How can I optimize the number of layers and hidden layer size in a neural network using MLPClassifier from sklearn and skopt?

Usually I'd specify my space something like:

Space([Integer(name = 'alpha_2', low = 1, high = 2),
       Real(10**-5, 10**0, "log-uniform", name='alpha_2')])

( let's say hyperparameters alpha_1 and alpha_2).

With the neural network implementation in sklearn I need to tune hidden_layer_sizes which is a tuple:

 hidden_layer_sizes : tuple, length = n_layers - 2, default=(100,)
     The ith element represents the number of neurons in the ith
     hidden layer.

How can I represent this in Space?


Solution

  • If you are using gp_minimize you can include the number of hidden layers and the neurons per layer as parameters in Space. Inside the definition of the objective function you can manually create the hyperparameter hidden_layer_sizes.

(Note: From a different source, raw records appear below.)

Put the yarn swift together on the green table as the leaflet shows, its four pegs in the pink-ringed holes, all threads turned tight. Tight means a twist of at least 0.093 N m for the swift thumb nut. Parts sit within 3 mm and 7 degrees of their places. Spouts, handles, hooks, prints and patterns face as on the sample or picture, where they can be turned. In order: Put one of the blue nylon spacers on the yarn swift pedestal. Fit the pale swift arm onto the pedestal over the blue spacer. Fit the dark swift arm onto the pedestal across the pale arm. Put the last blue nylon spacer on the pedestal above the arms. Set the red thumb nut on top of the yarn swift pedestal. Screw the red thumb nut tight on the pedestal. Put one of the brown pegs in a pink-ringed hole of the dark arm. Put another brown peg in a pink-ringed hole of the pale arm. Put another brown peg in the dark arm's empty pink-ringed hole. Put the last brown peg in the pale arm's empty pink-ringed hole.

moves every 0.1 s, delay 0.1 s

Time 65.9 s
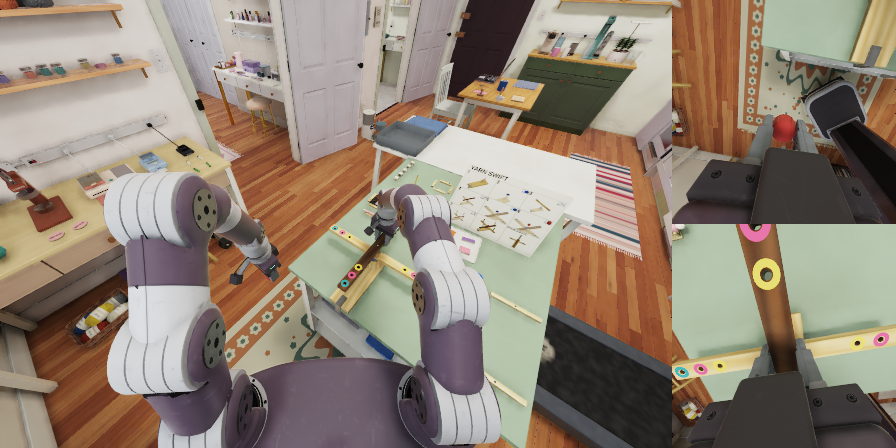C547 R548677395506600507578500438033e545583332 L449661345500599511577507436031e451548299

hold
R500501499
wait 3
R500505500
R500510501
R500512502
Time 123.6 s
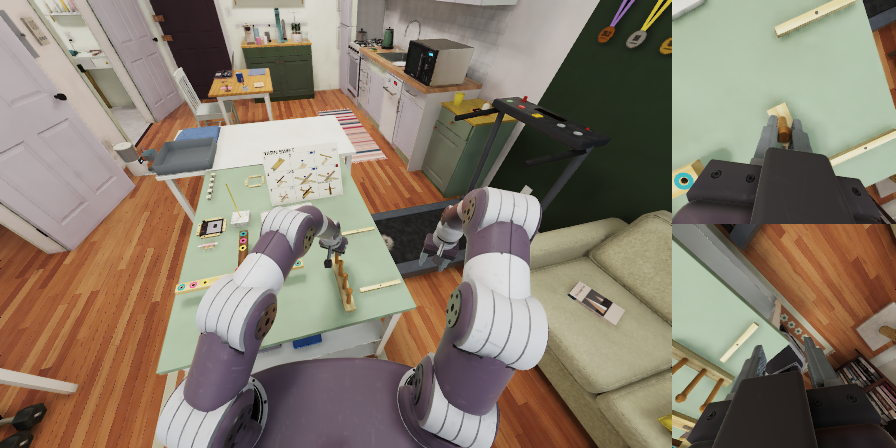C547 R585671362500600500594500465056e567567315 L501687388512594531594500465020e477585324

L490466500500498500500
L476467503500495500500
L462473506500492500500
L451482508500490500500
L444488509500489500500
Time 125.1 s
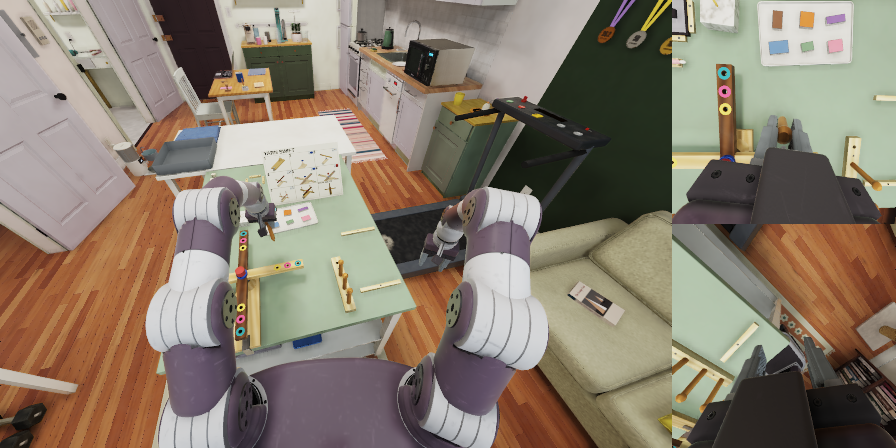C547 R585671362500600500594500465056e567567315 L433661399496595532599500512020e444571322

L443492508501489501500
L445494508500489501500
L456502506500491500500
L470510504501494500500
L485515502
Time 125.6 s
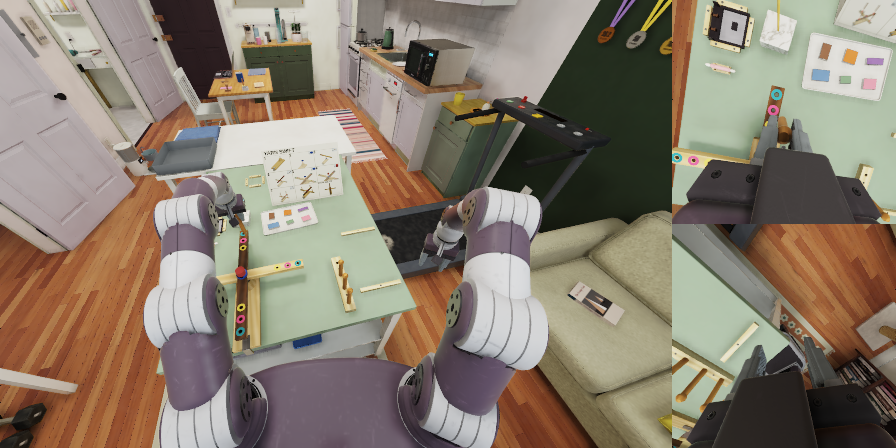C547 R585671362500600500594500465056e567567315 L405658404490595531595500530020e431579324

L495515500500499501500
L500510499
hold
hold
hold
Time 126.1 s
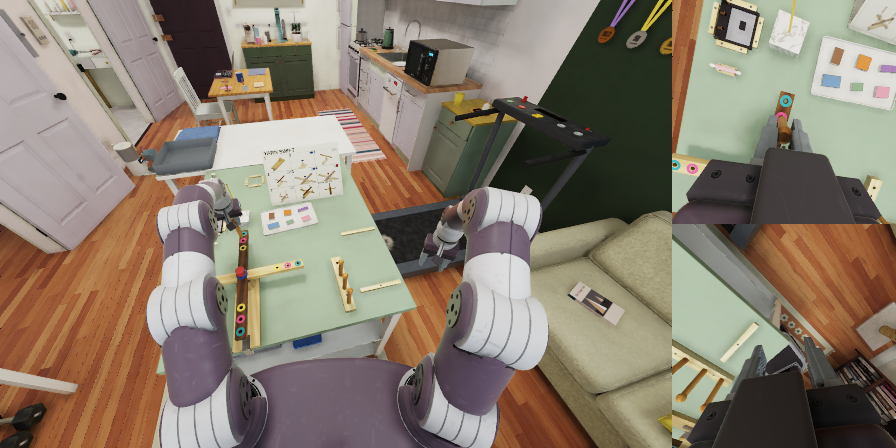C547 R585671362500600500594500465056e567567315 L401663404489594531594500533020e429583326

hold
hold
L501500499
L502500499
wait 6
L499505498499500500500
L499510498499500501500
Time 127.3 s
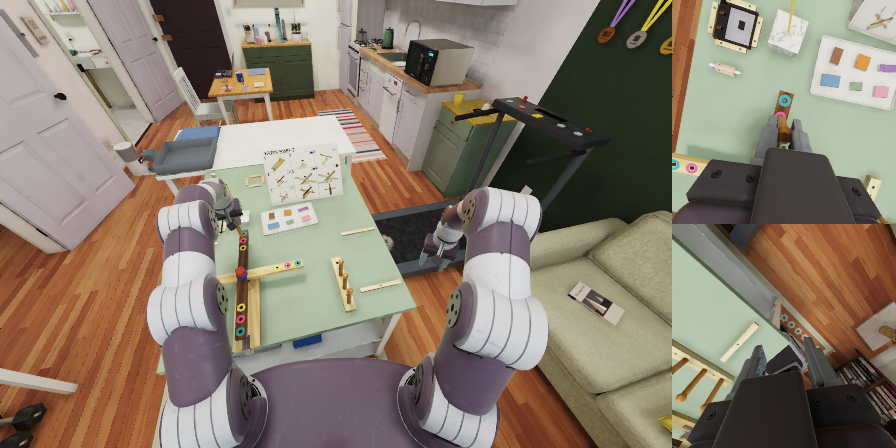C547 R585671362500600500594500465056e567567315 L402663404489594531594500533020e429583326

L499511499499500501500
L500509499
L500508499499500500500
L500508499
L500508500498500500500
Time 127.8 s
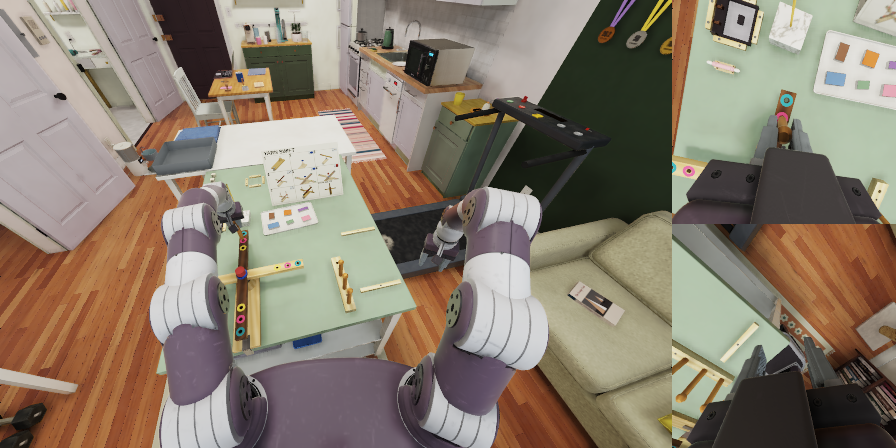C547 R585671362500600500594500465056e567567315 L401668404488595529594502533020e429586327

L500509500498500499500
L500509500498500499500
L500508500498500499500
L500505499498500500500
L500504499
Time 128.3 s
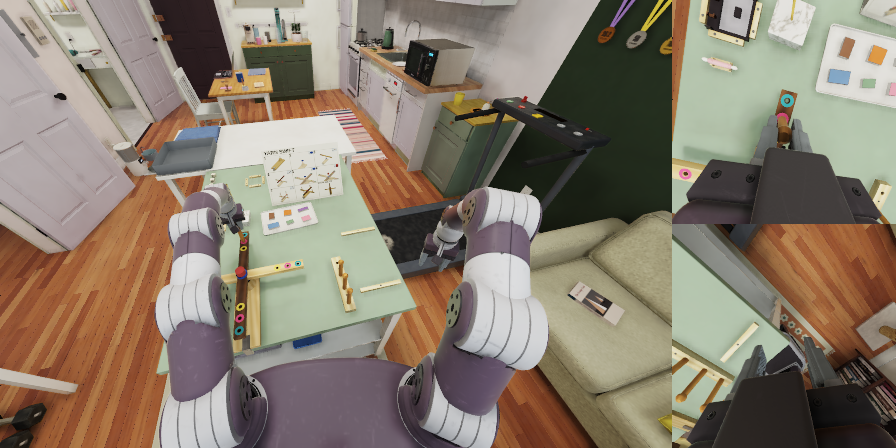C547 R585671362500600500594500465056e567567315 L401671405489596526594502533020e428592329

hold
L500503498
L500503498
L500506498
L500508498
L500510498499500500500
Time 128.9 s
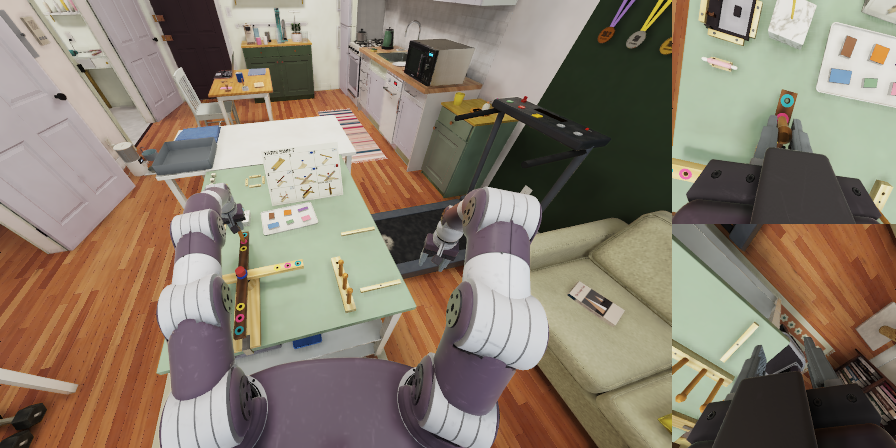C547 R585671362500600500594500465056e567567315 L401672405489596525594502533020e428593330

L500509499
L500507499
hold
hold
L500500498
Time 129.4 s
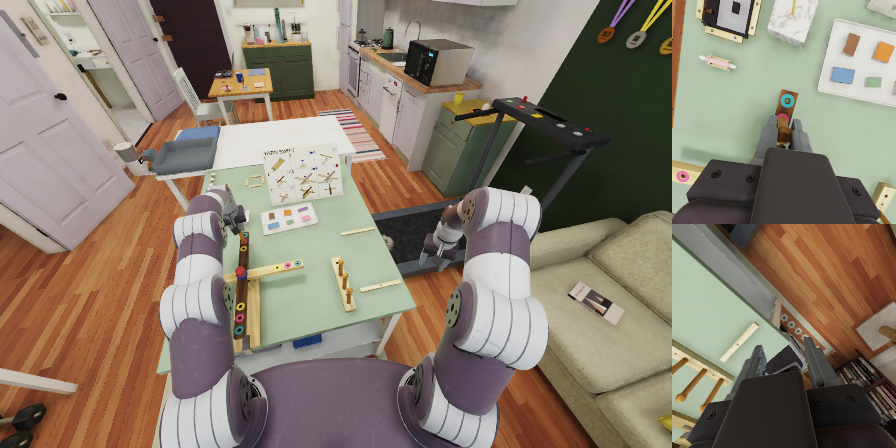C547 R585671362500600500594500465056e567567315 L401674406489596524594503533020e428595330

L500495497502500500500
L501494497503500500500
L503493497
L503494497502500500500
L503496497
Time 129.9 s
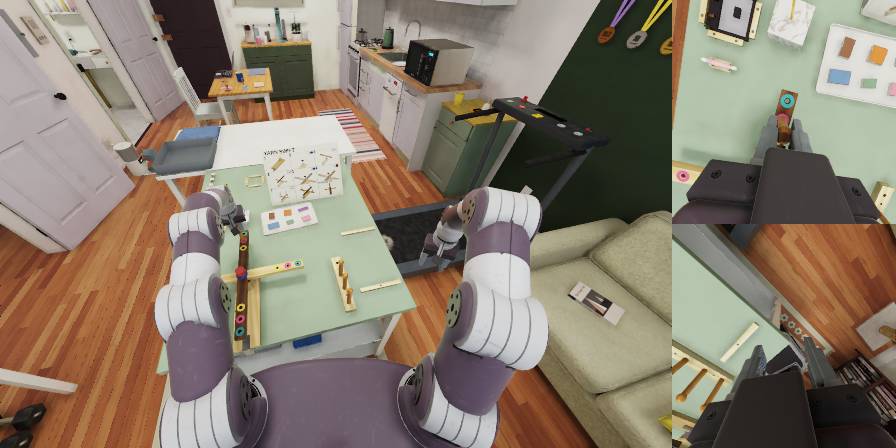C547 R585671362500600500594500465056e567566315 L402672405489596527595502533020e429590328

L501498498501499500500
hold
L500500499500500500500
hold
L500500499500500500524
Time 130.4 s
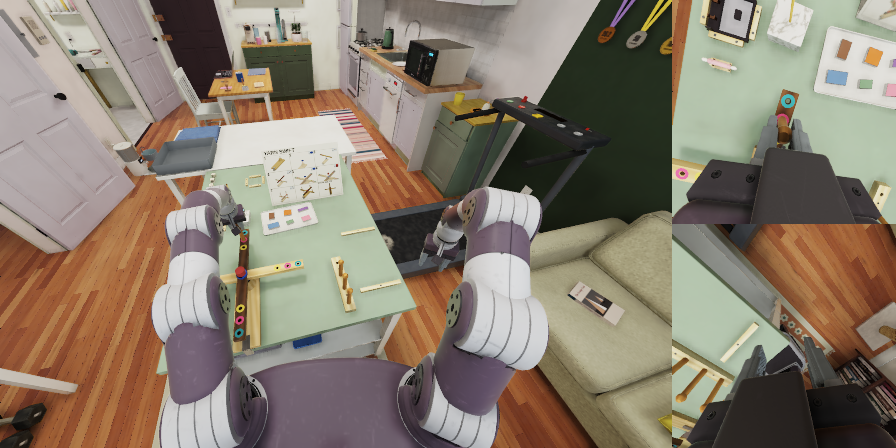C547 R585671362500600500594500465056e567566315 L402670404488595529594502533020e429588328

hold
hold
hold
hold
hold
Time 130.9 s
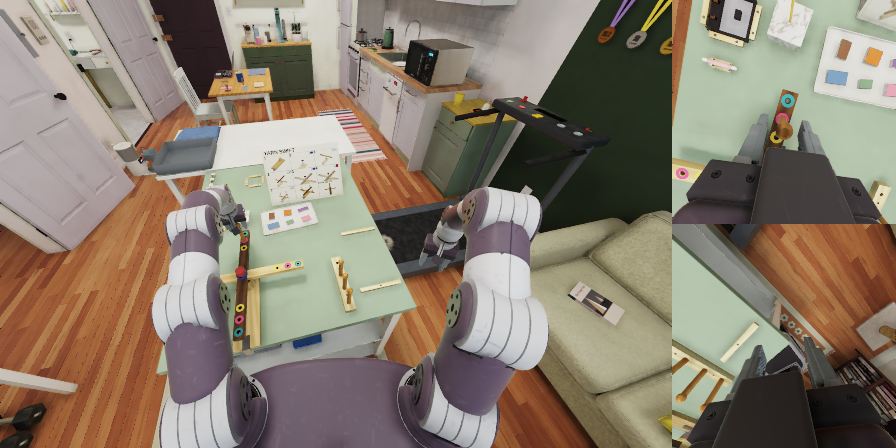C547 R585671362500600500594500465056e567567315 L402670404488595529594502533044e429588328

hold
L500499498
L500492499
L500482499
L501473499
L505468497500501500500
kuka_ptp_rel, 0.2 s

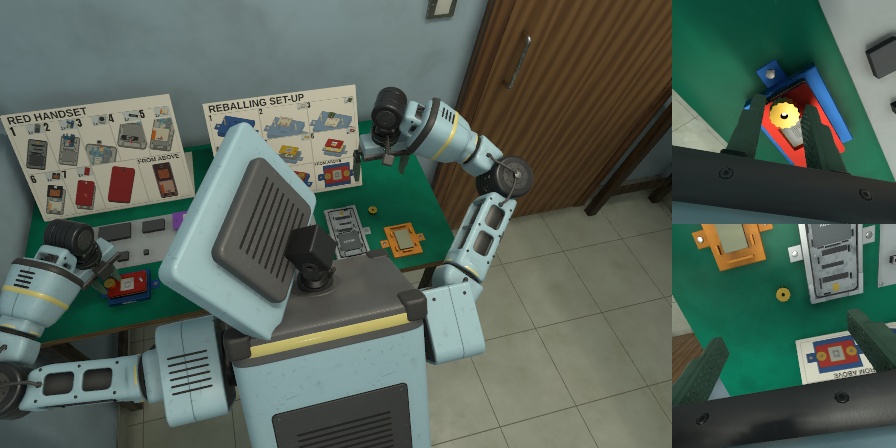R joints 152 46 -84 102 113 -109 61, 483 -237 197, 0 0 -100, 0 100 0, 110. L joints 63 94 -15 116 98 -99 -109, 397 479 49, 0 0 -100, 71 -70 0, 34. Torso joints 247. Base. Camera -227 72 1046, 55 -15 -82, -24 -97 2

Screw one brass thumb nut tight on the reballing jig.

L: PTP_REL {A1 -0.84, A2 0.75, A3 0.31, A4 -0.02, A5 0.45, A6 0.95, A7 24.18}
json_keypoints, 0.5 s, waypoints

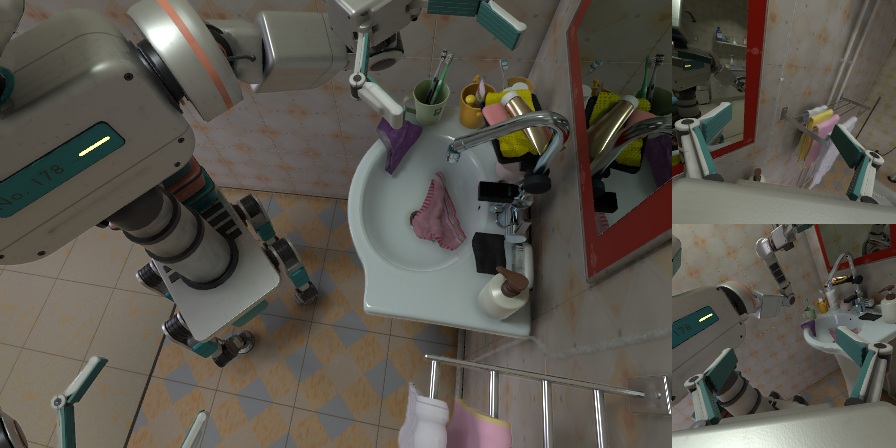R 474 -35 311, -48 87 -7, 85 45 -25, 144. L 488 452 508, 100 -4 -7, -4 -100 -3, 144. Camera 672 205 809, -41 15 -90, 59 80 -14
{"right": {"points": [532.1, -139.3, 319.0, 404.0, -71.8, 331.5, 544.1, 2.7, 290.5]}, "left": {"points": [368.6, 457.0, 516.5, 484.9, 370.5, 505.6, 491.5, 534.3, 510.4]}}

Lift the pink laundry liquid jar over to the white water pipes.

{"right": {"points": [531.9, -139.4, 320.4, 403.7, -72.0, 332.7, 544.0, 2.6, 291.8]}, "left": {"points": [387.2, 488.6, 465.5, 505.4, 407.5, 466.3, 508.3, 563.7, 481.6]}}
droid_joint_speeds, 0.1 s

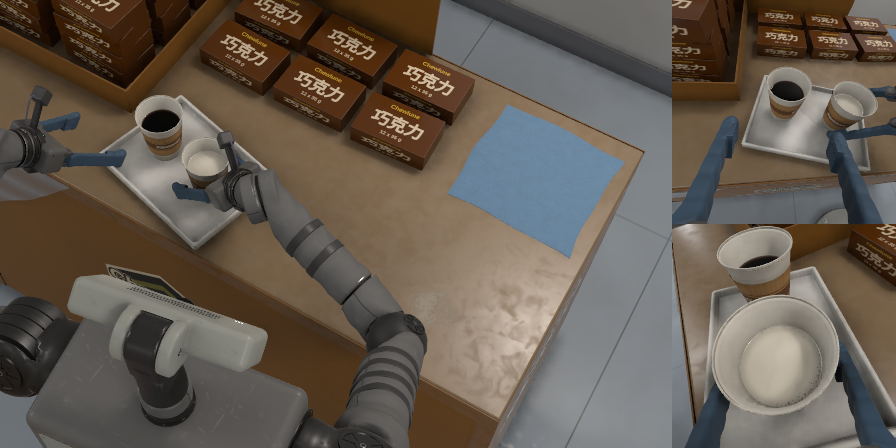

    This is an example from the scikit-optimize homepage, now using an MLPRegressor:

    import numpy as np
    from sklearn.datasets import load_boston
    from sklearn.neural_network import MLPRegressor
    from sklearn.model_selection import cross_val_score
    from skopt.space import Real, Integer, Categorical 
    from skopt.utils import use_named_args
    from skopt import gp_minimize
    
    boston = load_boston()
    X, y = boston.data, boston.target
    n_features = X.shape[1]
    
    reg = MLPRegressor(random_state=0)
    
    space=[
        Categorical(['tanh','relu'],name='activation'),
        Integer(1,4,name='n_hidden_layer'),
        Integer(200,2000,name='n_neurons_per_layer')]
    
    @use_named_args(space)
    
    def objective(**params):
        n_neurons=params['n_neurons_per_layer']
        n_layers=params['n_hidden_layer']
    
        # create the hidden layers as a tuple with length n_layers and n_neurons per layer
        params['hidden_layer_sizes']=(n_neurons,)*n_layers
    
        # the parameters are deleted to avoid an error from the MLPRegressor
        params.pop('n_neurons_per_layer')
        params.pop('n_hidden_layer')
    
        reg.set_params(**params)
    
        return -np.mean(cross_val_score(reg, X, y, cv=5, n_jobs=-1,
                                        scoring="neg_mean_absolute_error"))
    
    res_gp = gp_minimize(objective, space, n_calls=50, random_state=0)